< Hooglied 3 >

1 Des nachts op mijn sponde Zocht ik naar mijn zielsbeminde; Ik zocht naar hem, Maar vond hem niet!
我夜間躺臥在床上, 尋找我心所愛的; 我尋找他,卻尋不見。
2 Ik wil opstaan, rondgaan door de stad, Mijn zielsbeminde zoeken op straten en pleinen; Ik zocht naar hem, Maar vond hem niet!
我說:我要起來,遊行城中, 在街市上,在寬闊處, 尋找我心所愛的。 我尋找他,卻尋不見。
3 Zo troffen mij de wachters der stad bij hun rondgang: "Hebt gij mijn zielsbeminde gezien?"
城中巡邏看守的人遇見我; 我問他們:你們看見我心所愛的沒有?
4 Maar nauwelijks was ik hun voorbij, Of ik vond mijn zielsbeminde terug.
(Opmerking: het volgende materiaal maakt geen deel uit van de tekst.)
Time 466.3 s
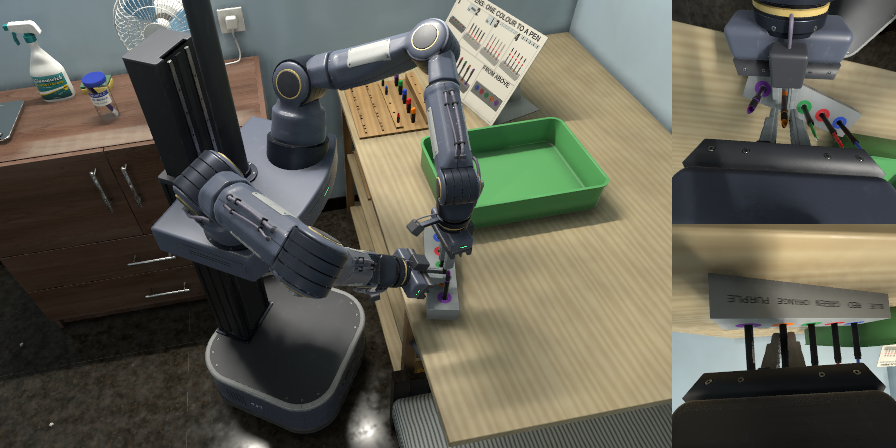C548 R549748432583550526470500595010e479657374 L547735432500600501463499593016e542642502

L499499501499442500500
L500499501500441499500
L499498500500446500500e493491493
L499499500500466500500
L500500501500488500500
Ik greep hem vast, En liet hem niet los, Tot ik hem gebracht had in het huis van mijn moeder, In de kamer van haar, die mij baarde.
我剛離開他們就遇見我心所愛的。 我拉住他,不容他走, 領他入我母家, 到懷我者的內室。
5 Ik bezweer u, Jerusalems dochters, Bij de gazellen en de hinden in het veld: Wekt en lokt de liefde niet, Voordat het haar lust! ….
耶路撒冷的眾女子啊, 我指着羚羊或田野的母鹿囑咐你們: 不要驚動、不要叫醒我所親愛的, 等他自己情願。
6 Maar wat stijgt daar op uit de steppe, Aan een rookzuil gelijk, Geurend van mirre en wierook, Van allerlei kruiden der kramers?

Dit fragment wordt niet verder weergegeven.